Defcon 26 A Retrospective

One more year gone, one more Defcon completed.

In the heart of the Las Vegas Strip, once a year a conference comes along that brings people from all over the world to do one thing.. Hack you!

Defcon is the longest-running security conference in existence and one that I have been attending of and on since Defcon eleven. It is an opportunity to see and interact in real life with industry peers that would forever remain a digital persona otherwise. It is the place where you hear about the newest attack techniques, the coolest hacks, and the most spectacular security failures. A giant melting pot of hackers, security professionals, various three-letter agency employees, lawyers, students, black hats, grey hats, white hats, IT admins, help desk warriors, journalists, activists, reversers, cypherpunks, scary pentesting voodoo red team experts, and stoic blue team defenders.

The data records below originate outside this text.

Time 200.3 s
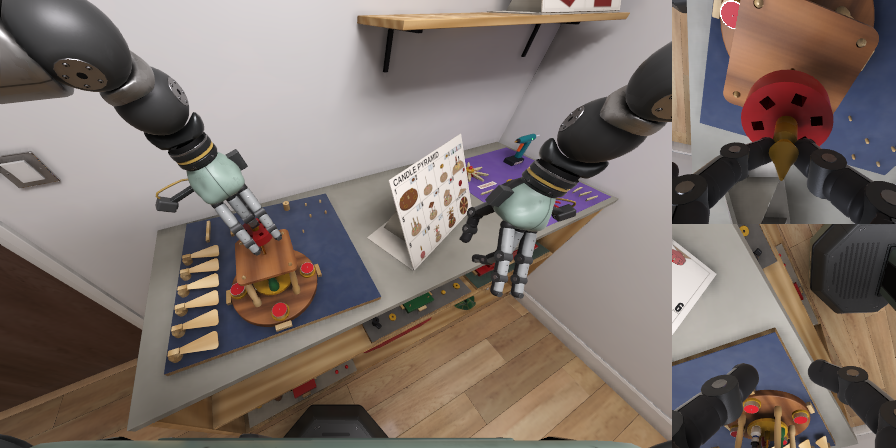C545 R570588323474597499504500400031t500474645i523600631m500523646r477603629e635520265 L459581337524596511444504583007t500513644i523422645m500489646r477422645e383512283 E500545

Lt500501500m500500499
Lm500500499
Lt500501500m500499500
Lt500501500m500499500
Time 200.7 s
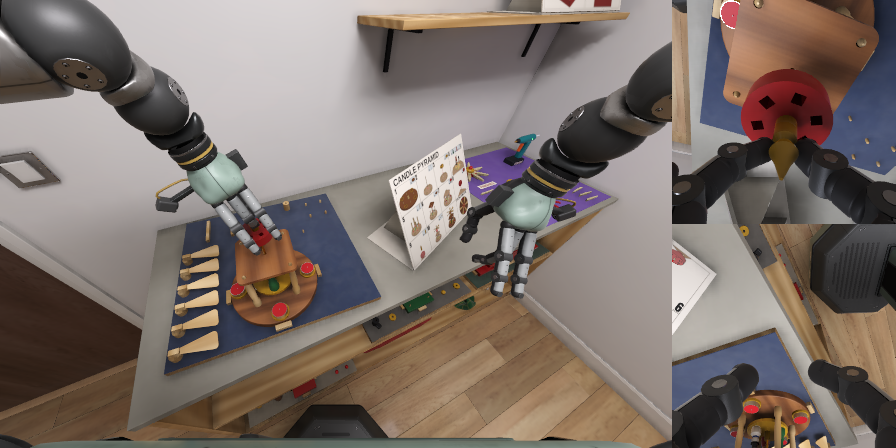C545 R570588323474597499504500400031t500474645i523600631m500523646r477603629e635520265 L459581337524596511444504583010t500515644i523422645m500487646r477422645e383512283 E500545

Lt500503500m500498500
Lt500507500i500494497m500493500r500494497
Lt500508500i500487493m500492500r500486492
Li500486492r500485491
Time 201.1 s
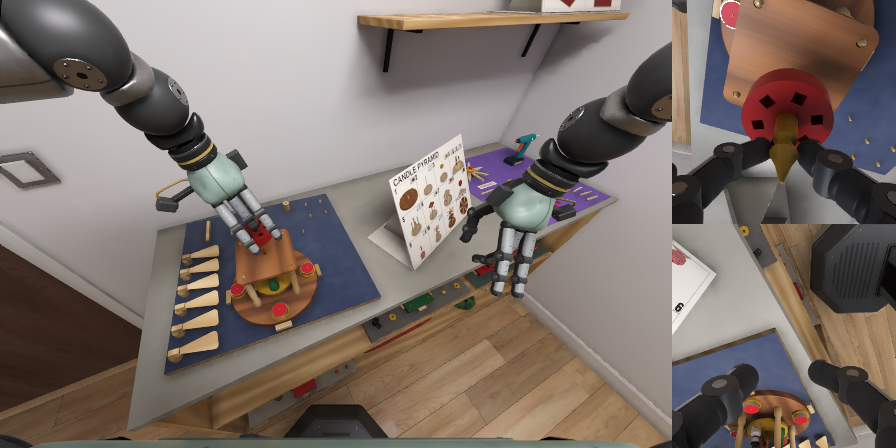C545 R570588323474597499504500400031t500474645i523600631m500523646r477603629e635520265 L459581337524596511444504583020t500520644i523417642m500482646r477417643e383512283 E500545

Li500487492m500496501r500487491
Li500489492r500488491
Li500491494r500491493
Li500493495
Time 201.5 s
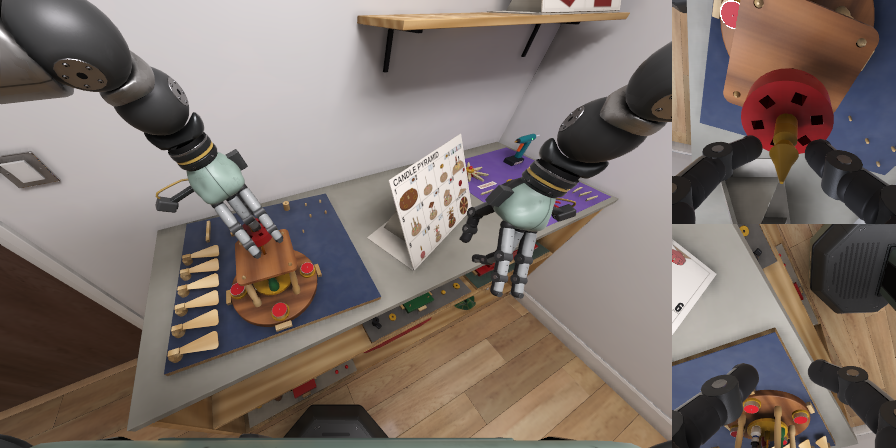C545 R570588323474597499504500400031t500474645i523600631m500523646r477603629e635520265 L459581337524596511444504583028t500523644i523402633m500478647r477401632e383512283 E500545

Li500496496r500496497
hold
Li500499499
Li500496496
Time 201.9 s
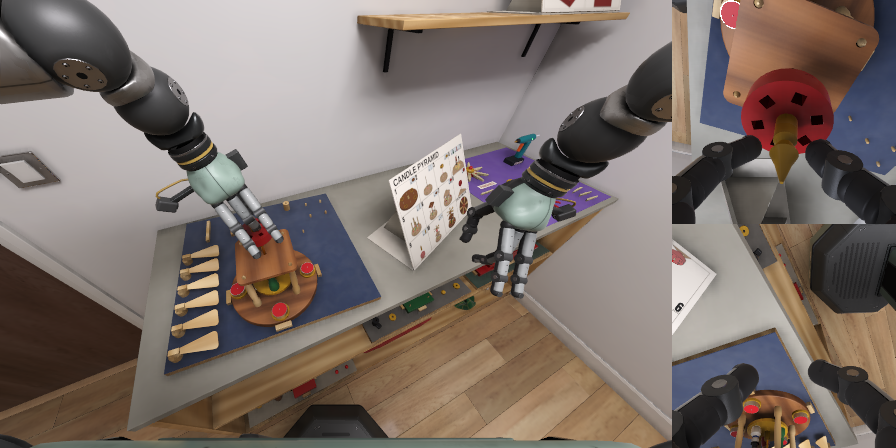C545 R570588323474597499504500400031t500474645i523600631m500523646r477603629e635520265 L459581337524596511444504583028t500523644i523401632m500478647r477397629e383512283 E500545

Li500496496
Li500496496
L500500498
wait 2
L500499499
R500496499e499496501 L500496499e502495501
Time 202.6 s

Defcon is the conference of conferences. There’s even a LineCon, consisting of the impromptu discussions that take place while waiting to register or waiting to get into a room to see a presentation. And let’s not forget HallCon, where you strike up a conversation with random strangers and never, not once, have them roll their eyes when you start talking about security.

Villages, such as the LockPick village, exist where volunteers demonstrate just how illusionary the protection a physical lock provides. Then there are various hardware hacking villages, where routers, Wi-Fi repeaters, or anything containing a small computer is picked apart. Soldering irons abound, and disassembling is encouraged. Warranties are gleefully broken and tamper mechanisms are ignored or defeated in an undetectable manner. There’s the car hacking village, drone hacking, the social engineering events. The list goes on and on in a cornucopia of coolness.


And let’s not forget the badges. Defcon has the best badges—in part out of necessity, how do you combat counterfeit badges when the vast majority of your attendees know about plastic card printers, have a passing familiarity with photo editing software, and perhaps a flexible moral code?

Defcon attendees witnessed the birth and rise of unofficial Defcon badges. Built by attendees, these unofficial badges became the most sought-after object to wear around your neck: a prestigious status symbol, confirming your “l33t-ness.” A visual confirmation that had the guile necessary to acquire them. You knew the right people, or had the skills to create your own. Defcon 26 saw a veritable explosion of unofficial badges, as more and more groups of enterprising con attendees started making their own badges with a dizzying array of features.

Defcon is what you make of it but its a great place to see and learn about things you might not otherwise hear about in the world of tech.